Etwas problematisch ist, dass sich die Forschungsgruppe bei der Präsentation ihrer Ergebnisse etwas unschlüssig verhalten hat. Zwar richtet sie in ihrer Selbstbenennung als „Staatsprojekt Europa“ den Fokus auf die komplexen Prozesse einer Staatwerdung und damit auf zentrale staatstheoretische Fragen, wählt aber als Titel der Veröffentlichung und damit auch als ihr Strukturierungsprinzip der Ausarbeitung „Kämpfe um Migrationspolitik“, also die Analyse politischer Auseinandersetzungen und Konflikte.
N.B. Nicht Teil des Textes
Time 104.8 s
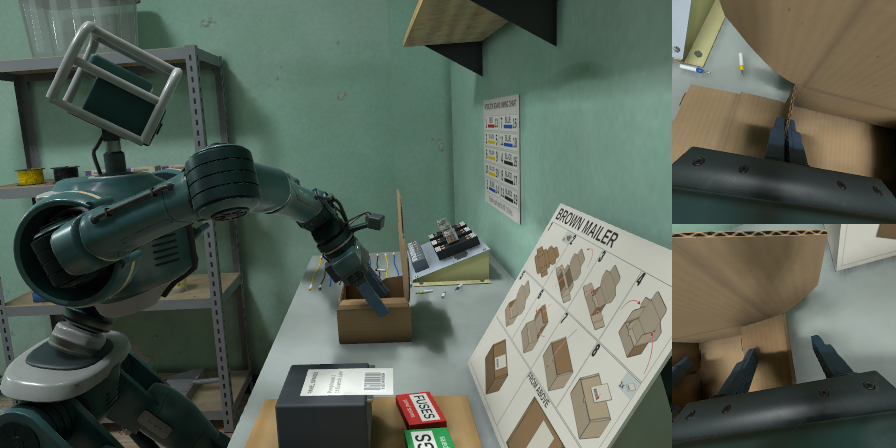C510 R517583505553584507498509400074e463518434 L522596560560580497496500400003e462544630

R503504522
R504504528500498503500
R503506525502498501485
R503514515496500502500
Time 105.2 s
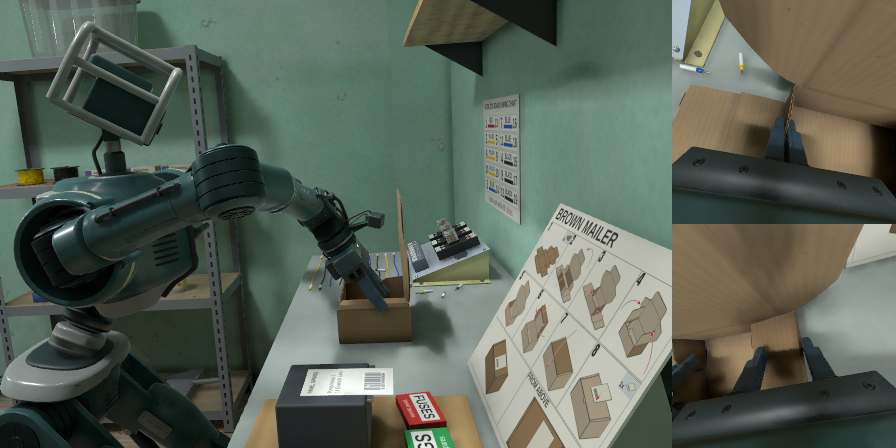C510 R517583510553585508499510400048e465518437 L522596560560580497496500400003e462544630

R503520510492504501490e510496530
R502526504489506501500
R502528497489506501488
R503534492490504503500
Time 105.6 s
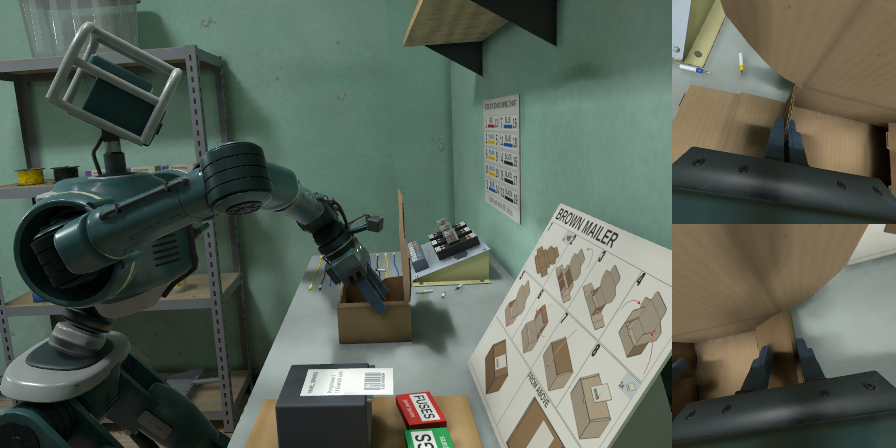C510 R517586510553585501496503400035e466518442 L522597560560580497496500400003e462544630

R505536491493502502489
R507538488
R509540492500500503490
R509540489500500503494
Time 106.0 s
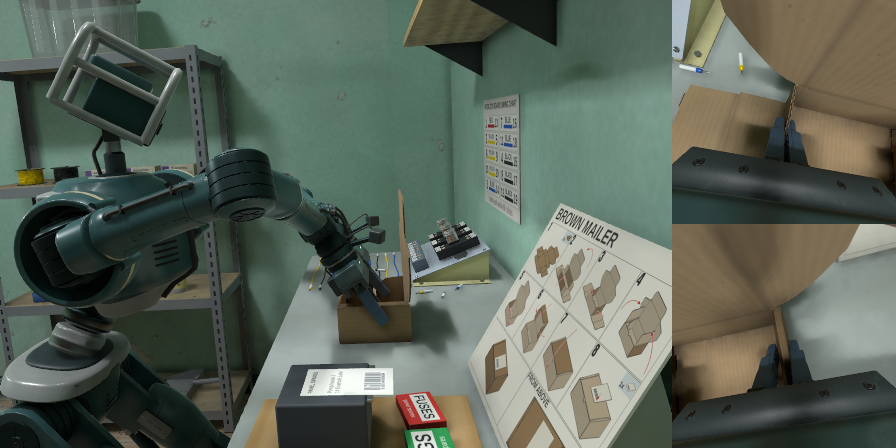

Möglicherweise hängt dies mit nicht ganz deckungsgleichen Interessenlagen bei den Gruppenmitgliedern zusammen. Die Stärke des Forschungsansatzes liegt indessen gerade darin, beides zu verbinden. Eine Folge der gewählten Darstellungsweise ist allerdings, dass die staatstheoretischen Erwägungen und Erkenntnisse im Text eher verstreut zu finden sind. Es wäre durchaus angebracht gewesen, die Ergebnisse der Studie in Hinblick auf die Eingangsfragestellung am Ende noch einmal systematisch zusammenzufassen. Eine etwas konsequentere Strukturierung hätte also gut getan.

Forschungsgruppe „Staatsprojekt Europa“ (Hg.): Kämpfe um Migrationspolitik. Theorie, Methoden und Analysen kritischer Europaforschung. Bielefeld: transcript Verlag 2014, 300 Seiten.